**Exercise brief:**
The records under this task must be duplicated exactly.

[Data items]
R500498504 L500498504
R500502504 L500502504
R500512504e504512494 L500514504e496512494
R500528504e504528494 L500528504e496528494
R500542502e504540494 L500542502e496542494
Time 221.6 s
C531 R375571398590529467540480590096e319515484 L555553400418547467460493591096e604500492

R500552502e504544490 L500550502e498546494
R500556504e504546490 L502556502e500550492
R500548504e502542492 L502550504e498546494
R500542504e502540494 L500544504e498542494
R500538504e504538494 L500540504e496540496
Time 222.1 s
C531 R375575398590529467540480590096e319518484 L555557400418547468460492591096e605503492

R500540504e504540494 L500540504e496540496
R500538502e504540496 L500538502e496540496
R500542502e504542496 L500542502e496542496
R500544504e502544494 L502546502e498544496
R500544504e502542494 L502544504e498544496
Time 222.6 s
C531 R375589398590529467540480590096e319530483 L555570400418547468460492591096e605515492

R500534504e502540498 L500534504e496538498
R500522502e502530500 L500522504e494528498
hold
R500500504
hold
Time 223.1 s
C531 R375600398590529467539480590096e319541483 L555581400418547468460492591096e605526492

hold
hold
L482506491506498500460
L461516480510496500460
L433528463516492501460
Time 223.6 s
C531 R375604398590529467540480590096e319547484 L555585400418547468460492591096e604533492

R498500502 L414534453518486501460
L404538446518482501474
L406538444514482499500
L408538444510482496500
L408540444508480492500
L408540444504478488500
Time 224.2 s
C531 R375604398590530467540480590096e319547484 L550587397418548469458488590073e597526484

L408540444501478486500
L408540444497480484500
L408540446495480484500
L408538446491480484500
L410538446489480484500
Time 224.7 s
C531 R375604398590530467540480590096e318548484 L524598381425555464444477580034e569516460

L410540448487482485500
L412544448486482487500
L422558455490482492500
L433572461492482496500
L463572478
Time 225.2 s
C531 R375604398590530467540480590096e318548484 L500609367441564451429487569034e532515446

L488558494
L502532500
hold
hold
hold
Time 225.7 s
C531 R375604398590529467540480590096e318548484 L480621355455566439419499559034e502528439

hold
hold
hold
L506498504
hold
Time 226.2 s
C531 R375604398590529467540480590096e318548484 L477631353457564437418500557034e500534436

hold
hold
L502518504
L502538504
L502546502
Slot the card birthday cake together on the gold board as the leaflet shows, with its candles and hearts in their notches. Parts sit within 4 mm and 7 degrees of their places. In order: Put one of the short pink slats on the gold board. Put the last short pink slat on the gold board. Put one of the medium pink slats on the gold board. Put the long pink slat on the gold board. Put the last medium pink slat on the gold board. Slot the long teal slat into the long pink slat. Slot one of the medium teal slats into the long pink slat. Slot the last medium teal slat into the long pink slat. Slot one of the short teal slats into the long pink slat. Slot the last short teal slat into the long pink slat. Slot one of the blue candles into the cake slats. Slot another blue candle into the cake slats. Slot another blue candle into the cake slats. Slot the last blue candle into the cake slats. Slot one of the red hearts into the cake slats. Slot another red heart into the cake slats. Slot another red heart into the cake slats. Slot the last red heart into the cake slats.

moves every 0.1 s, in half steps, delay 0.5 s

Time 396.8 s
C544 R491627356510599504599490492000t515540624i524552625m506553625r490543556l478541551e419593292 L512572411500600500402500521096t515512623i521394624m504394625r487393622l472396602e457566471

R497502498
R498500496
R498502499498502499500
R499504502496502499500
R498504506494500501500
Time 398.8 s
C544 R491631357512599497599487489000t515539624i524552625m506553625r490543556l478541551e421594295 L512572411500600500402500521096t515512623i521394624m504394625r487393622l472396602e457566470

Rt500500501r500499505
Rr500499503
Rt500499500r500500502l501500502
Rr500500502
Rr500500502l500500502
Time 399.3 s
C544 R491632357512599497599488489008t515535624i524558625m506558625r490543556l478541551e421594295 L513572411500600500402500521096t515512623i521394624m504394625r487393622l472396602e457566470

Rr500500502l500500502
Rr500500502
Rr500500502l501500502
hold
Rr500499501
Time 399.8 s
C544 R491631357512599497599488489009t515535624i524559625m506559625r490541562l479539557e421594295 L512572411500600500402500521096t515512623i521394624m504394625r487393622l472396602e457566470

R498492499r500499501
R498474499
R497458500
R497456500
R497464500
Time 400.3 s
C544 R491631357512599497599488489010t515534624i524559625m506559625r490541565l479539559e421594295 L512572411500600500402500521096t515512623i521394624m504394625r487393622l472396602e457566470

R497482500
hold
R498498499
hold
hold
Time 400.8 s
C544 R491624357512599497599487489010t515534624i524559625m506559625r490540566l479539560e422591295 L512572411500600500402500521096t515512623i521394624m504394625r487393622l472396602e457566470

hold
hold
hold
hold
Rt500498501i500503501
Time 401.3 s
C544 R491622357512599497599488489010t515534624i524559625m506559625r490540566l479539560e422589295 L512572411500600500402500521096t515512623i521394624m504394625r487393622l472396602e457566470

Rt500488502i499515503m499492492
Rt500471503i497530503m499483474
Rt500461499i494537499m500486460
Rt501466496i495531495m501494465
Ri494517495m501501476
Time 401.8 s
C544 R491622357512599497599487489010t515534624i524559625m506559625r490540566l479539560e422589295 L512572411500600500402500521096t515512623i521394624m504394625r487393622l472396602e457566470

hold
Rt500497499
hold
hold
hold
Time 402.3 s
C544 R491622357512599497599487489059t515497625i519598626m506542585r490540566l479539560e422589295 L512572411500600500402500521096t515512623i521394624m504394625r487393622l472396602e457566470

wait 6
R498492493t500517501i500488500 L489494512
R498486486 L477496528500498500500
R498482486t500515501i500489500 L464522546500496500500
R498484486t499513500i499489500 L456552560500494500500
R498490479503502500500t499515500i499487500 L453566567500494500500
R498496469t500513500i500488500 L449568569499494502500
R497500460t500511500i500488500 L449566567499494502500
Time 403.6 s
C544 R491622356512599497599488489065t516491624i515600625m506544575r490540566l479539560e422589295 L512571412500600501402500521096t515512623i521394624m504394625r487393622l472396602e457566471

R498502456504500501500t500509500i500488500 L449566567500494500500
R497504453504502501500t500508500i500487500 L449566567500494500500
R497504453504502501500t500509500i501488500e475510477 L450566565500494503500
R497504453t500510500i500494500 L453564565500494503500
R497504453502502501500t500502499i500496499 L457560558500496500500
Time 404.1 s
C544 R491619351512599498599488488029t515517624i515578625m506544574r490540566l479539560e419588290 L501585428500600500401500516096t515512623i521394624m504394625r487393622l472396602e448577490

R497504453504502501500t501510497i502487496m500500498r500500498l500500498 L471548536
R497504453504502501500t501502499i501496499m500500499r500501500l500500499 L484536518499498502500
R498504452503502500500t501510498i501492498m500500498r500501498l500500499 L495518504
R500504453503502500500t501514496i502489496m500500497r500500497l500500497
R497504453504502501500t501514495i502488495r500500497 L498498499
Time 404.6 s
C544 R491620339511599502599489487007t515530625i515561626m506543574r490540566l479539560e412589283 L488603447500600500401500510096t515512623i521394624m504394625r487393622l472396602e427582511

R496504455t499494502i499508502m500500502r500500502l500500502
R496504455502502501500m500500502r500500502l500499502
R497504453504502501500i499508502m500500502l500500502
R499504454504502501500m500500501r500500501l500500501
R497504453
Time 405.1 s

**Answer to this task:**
R500498504 L500498504
R500502504 L500502504
R500512504e504512494 L500514504e496512494
R500528504e504528494 L500528504e496528494
R500542502e504540494 L500542502e496542494
Time 221.6 s
C531 R375571398590529467540480590096e319515484 L555553400418547467460493591096e604500492

R500552502e504544490 L500550502e498546494
R500556504e504546490 L502556502e500550492
R500548504e502542492 L502550504e498546494
R500542504e502540494 L500544504e498542494
R500538504e504538494 L500540504e496540496
Time 222.1 s
C531 R375575398590529467540480590096e319518484 L555557400418547468460492591096e605503492

R500540504e504540494 L500540504e496540496
R500538502e504540496 L500538502e496540496
R500542502e504542496 L500542502e496542496
R500544504e502544494 L502546502e498544496
R500544504e502542494 L502544504e498544496
Time 222.6 s
C531 R375589398590529467540480590096e319530483 L555570400418547468460492591096e605515492

R500534504e502540498 L500534504e496538498
R500522502e502530500 L500522504e494528498
hold
R500500504
hold
Time 223.1 s
C531 R375600398590529467539480590096e319541483 L555581400418547468460492591096e605526492

hold
hold
L482506491506498500460
L461516480510496500460
L433528463516492501460
Time 223.6 s
C531 R375604398590529467540480590096e319547484 L555585400418547468460492591096e604533492

R498500502 L414534453518486501460
L404538446518482501474
L406538444514482499500
L408538444510482496500
L408540444508480492500
L408540444504478488500
Time 224.2 s
C531 R375604398590530467540480590096e319547484 L550587397418548469458488590073e597526484

L408540444501478486500
L408540444497480484500
L408540446495480484500
L408538446491480484500
L410538446489480484500
Time 224.7 s
C531 R375604398590530467540480590096e318548484 L524598381425555464444477580034e569516460

L410540448487482485500
L412544448486482487500
L422558455490482492500
L433572461492482496500
L463572478
Time 225.2 s
C531 R375604398590530467540480590096e318548484 L500609367441564451429487569034e532515446

L488558494
L502532500
hold
hold
hold
Time 225.7 s
C531 R375604398590529467540480590096e318548484 L480621355455566439419499559034e502528439

hold
hold
hold
L506498504
hold
Time 226.2 s
C531 R375604398590529467540480590096e318548484 L477631353457564437418500557034e500534436

hold
hold
L502518504
L502538504
L502546502
Slot the card birthday cake together on the gold board as the leaflet shows, with its candles and hearts in their notches. Parts sit within 4 mm and 7 degrees of their places. In order: Put one of the short pink slats on the gold board. Put the last short pink slat on the gold board. Put one of the medium pink slats on the gold board. Put the long pink slat on the gold board. Put the last medium pink slat on the gold board. Slot the long teal slat into the long pink slat. Slot one of the medium teal slats into the long pink slat. Slot the last medium teal slat into the long pink slat. Slot one of the short teal slats into the long pink slat. Slot the last short teal slat into the long pink slat. Slot one of the blue candles into the cake slats. Slot another blue candle into the cake slats. Slot another blue candle into the cake slats. Slot the last blue candle into the cake slats. Slot one of the red hearts into the cake slats. Slot another red heart into the cake slats. Slot another red heart into the cake slats. Slot the last red heart into the cake slats.

moves every 0.1 s, in half steps, delay 0.5 s

Time 396.8 s
C544 R491627356510599504599490492000t515540624i524552625m506553625r490543556l478541551e419593292 L512572411500600500402500521096t515512623i521394624m504394625r487393622l472396602e457566471

R497502498
R498500496
R498502499498502499500
R499504502496502499500
R498504506494500501500
Time 398.8 s
C544 R491631357512599497599487489000t515539624i524552625m506553625r490543556l478541551e421594295 L512572411500600500402500521096t515512623i521394624m504394625r487393622l472396602e457566470

Rt500500501r500499505
Rr500499503
Rt500499500r500500502l501500502
Rr500500502
Rr500500502l500500502
Time 399.3 s
C544 R491632357512599497599488489008t515535624i524558625m506558625r490543556l478541551e421594295 L513572411500600500402500521096t515512623i521394624m504394625r487393622l472396602e457566470

Rr500500502l500500502
Rr500500502
Rr500500502l501500502
hold
Rr500499501
Time 399.8 s
C544 R491631357512599497599488489009t515535624i524559625m506559625r490541562l479539557e421594295 L512572411500600500402500521096t515512623i521394624m504394625r487393622l472396602e457566470

R498492499r500499501
R498474499
R497458500
R497456500
R497464500
Time 400.3 s
C544 R491631357512599497599488489010t515534624i524559625m506559625r490541565l479539559e421594295 L512572411500600500402500521096t515512623i521394624m504394625r487393622l472396602e457566470

R497482500
hold
R498498499
hold
hold
Time 400.8 s
C544 R491624357512599497599487489010t515534624i524559625m506559625r490540566l479539560e422591295 L512572411500600500402500521096t515512623i521394624m504394625r487393622l472396602e457566470

hold
hold
hold
hold
Rt500498501i500503501
Time 401.3 s
C544 R491622357512599497599488489010t515534624i524559625m506559625r490540566l479539560e422589295 L512572411500600500402500521096t515512623i521394624m504394625r487393622l472396602e457566470

Rt500488502i499515503m499492492
Rt500471503i497530503m499483474
Rt500461499i494537499m500486460
Rt501466496i495531495m501494465
Ri494517495m501501476
Time 401.8 s
C544 R491622357512599497599487489010t515534624i524559625m506559625r490540566l479539560e422589295 L512572411500600500402500521096t515512623i521394624m504394625r487393622l472396602e457566470

hold
Rt500497499
hold
hold
hold
Time 402.3 s
C544 R491622357512599497599487489059t515497625i519598626m506542585r490540566l479539560e422589295 L512572411500600500402500521096t515512623i521394624m504394625r487393622l472396602e457566470

wait 6
R498492493t500517501i500488500 L489494512
R498486486 L477496528500498500500
R498482486t500515501i500489500 L464522546500496500500
R498484486t499513500i499489500 L456552560500494500500
R498490479503502500500t499515500i499487500 L453566567500494500500
R498496469t500513500i500488500 L449568569499494502500
R497500460t500511500i500488500 L449566567499494502500
Time 403.6 s
C544 R491622356512599497599488489065t516491624i515600625m506544575r490540566l479539560e422589295 L512571412500600501402500521096t515512623i521394624m504394625r487393622l472396602e457566471

R498502456504500501500t500509500i500488500 L449566567500494500500
R497504453504502501500t500508500i500487500 L449566567500494500500
R497504453504502501500t500509500i501488500e475510477 L450566565500494503500
R497504453t500510500i500494500 L453564565500494503500
R497504453502502501500t500502499i500496499 L457560558500496500500
Time 404.1 s
C544 R491619351512599498599488488029t515517624i515578625m506544574r490540566l479539560e419588290 L501585428500600500401500516096t515512623i521394624m504394625r487393622l472396602e448577490

R497504453504502501500t501510497i502487496m500500498r500500498l500500498 L471548536
R497504453504502501500t501502499i501496499m500500499r500501500l500500499 L484536518499498502500
R498504452503502500500t501510498i501492498m500500498r500501498l500500499 L495518504
R500504453503502500500t501514496i502489496m500500497r500500497l500500497
R497504453504502501500t501514495i502488495r500500497 L498498499
Time 404.6 s
C544 R491620339511599502599489487007t515530625i515561626m506543574r490540566l479539560e412589283 L488603447500600500401500510096t515512623i521394624m504394625r487393622l472396602e427582511

R496504455t499494502i499508502m500500502r500500502l500500502
R496504455502502501500m500500502r500500502l500499502
R497504453504502501500i499508502m500500502l500500502
R499504454504502501500m500500501r500500501l500500501
R497504453
Time 405.1 s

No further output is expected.